Create `alluxio-site.properties` in `${TRINO_HOME}/etc/alluxio/`. The following configuration should be set:

```
alluxio.license=<YOUR LICENSE STRING>
# ex. alluxio.etcd.endpoints=http://trino-edge-etcd1:2379,http://trino-edge-etcd2:2379,http://trino-edge-etcd3:2379
alluxio.etcd.endpoints=<YOUR_ETCD_ENDPOINTS>
alluxio.dora.enabled=false
alluxio.underfs.object.store.breadcrumbs.enabled=false

# Alluxio under file system setup (S3)
# ex. alluxio.dora.client.ufs.root=s3://myBucket
alluxio.dora.client.ufs.root=<YOUR_S3_URL>
# credentials to access S3 bucket, optional if credentials are provided in other ways
s3a.accessKeyId=<MY_KEY_ID>
s3a.secretKey=<MY_SECRET_KEY>

# Enable Alluxio Edge cache on Trino nodes (example with 2 SSD volumes)
alluxio.user.client.cache.enabled=true
alluxio.user.client.cache.size=<PUT_YOUR_SSD1_VOL_SIZE_HERE>GB,<PUT_YOUR_SSD2_VOL_SIZE_HERE>GB
alluxio.user.client.cache.dirs=<PUT_YOUR_SSD1_VOL_MOUNT_POINT_HERE>/alluxio_cache,/<PUT_YOUR_SSD2_VOL_MOUNT_POINT_HERE>/alluxio_cache

# Enable metrics collection
alluxio.user.metrics.collection.enabled=true
```

Please refer to [configuration settings](https://documentation.alluxio.io/ee-edge/administration/configuration#alluxio-site-properties) for details.

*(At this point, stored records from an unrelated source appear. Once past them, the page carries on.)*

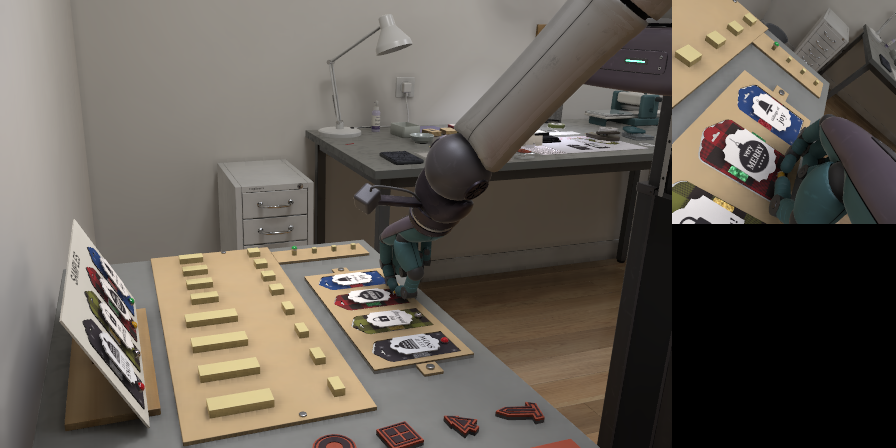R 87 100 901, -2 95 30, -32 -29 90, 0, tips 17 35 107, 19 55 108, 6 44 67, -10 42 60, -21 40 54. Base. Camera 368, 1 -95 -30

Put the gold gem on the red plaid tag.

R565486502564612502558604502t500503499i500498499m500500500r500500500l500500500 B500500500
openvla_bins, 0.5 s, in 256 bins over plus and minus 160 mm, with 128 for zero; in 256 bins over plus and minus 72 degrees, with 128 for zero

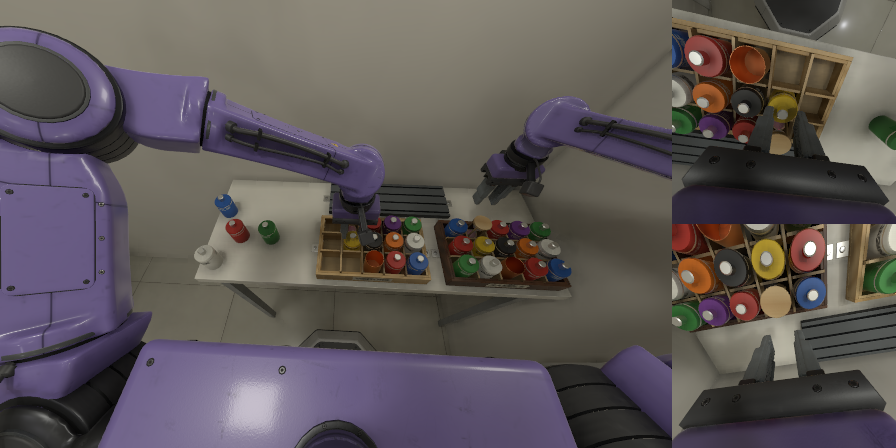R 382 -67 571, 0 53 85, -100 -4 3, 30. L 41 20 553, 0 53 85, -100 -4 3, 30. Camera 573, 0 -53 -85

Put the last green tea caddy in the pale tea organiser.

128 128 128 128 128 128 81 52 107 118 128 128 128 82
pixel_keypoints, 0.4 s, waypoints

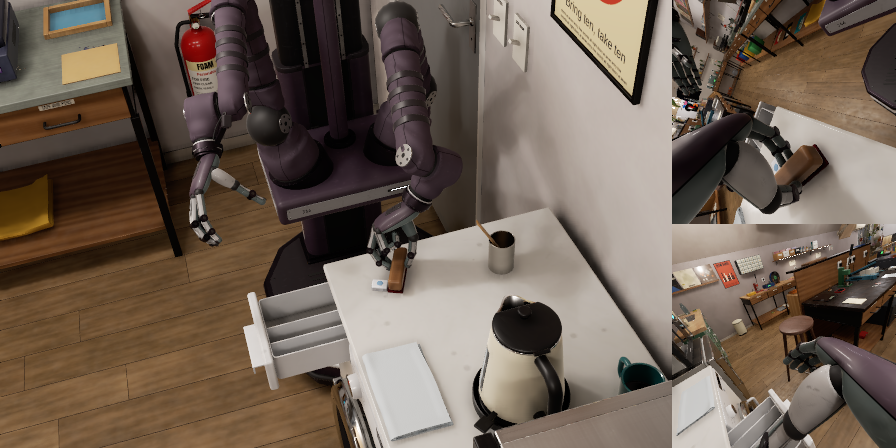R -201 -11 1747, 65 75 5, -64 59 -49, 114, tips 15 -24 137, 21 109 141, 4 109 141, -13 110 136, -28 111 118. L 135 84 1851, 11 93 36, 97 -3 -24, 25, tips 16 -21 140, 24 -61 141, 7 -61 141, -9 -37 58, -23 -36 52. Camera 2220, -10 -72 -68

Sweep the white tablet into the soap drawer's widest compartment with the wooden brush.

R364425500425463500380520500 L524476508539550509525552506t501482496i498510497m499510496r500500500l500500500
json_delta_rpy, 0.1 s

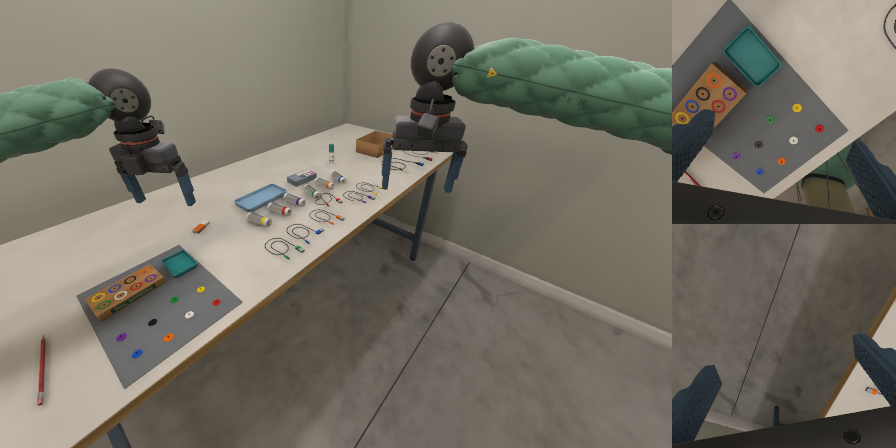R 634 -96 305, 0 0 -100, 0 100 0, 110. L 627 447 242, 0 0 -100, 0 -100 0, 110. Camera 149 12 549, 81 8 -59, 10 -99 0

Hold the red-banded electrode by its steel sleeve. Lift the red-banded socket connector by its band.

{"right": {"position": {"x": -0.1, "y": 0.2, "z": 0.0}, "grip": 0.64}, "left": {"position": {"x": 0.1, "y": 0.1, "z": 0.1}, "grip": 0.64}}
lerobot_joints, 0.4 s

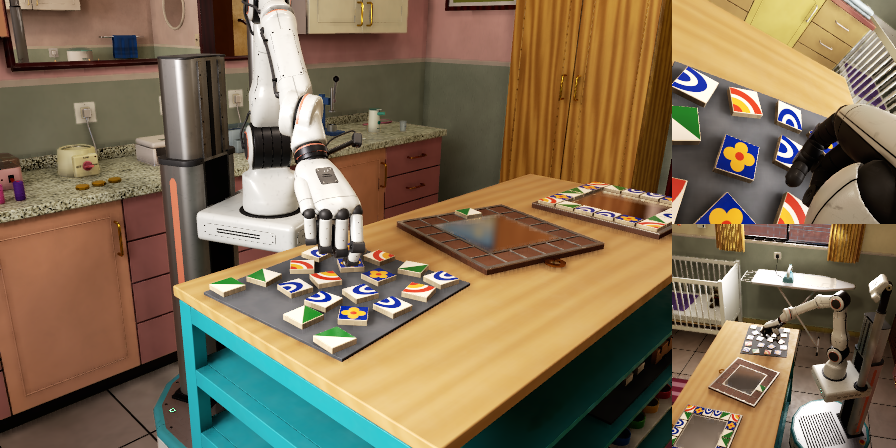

### Create alluxio-core-site.xml for overriding the S3 filesystem

Create `alluxio-core-site.xml` in `${TRINO_HOME}/etc/alluxio/` to include the `fs.s3a.impl` property to ensure that Trino uses the `S3AFileSystem` when a Hive table LOCATION is set to the `s3://` or `s3a://` scheme.

```
<configuration>
  <property>
    <name>fs.s3.impl</name>
    <value>alluxio.hadoop.FileSystem</value>
  </property>
  <property>
    <name>fs.s3a.impl</name>
    <value>alluxio.hadoop.FileSystem</value>
  </property>
  <property>
    <name>fs.alluxio.impl</name>
    <value>alluxio.hadoop.FileSystem</value>
  </property>
</configuration>
```

### Update Catalogs

Configure the Trino catalog (such as HIVE and Delta Lake catalog) to include `alluxio-core-site.xml` file to the resources. You can likely find the catalog files in `${TRINO_HOME}/etc/catalog/`. Note that the `hive.config.resources` property may already be set with existing xml files, ie. `/etc/hadoop/conf/core-site.xml,/etc/hadoop/conf/hdfs-site.xml` In this case, `alluxio-core-site.xml` should be appended to the end of the list.

<details>

<summary>HIVE</summary>

Modify the `hive.properties` file and add:

```
    connector.name=hive
    hive.s3-file-system-type=HADOOP_DEFAULT
    hive.metastore.uri=thrift://<MY_HIVE_METASTORE_HOSTNAME>:9083
    hive.config.resources=${TRINO_HOME}/etc/alluxio/alluxio-core-site.xml
```

</details>

<details>

<summary>DELTA LAKE</summary>

Modify the `deltalake.properties` file and add:

```
    connector.name=delta_lake
    delta.hive-catalog-name=deltalake
    delta.enable-non-concurrent-writes=true
    delta.vacuum.min-retention=1h
    delta.register-table-procedure.enabled=true
    delta.extended-statistics.collect-on-write=false

    hive.s3-file-system-type=HADOOP_DEFAULT
    hive.metastore.uri=thrift://<MY_HIVE_METASTORE_HOSTNAME>:9083
    hive.config.resources=${TRINO_HOME}/etc/alluxio/alluxio-core-site.xml
```

</details>

<details>

<summary>ICE BERG</summary>

Modify the `iceberg.properties` file and add:

```
    connector.name=iceberg
    iceberg.catalog.type=hive_metastore
    iceberg.file-format=PARQUET

    hive.s3-file-system-type=HADOOP_DEFAULT
    hive.metastore.uri=thrift://<MY_HIVE_METASTORE_HOSTNAME>:9083
    hive.config.resources=${TRINO_HOME}/etc/alluxio/alluxio-core-site.xml
```

</details>

Some optional configurations

```
    hive.non-managed-table-writes-enabled=true
    hive.s3select-pushdown.enabled=true
    hive.storage-format=PARQUET
    hive.allow-drop-table=true
```

## Redeploy Trino

If Trino was previously running, it must be restarted to pick up the configuration changes applied.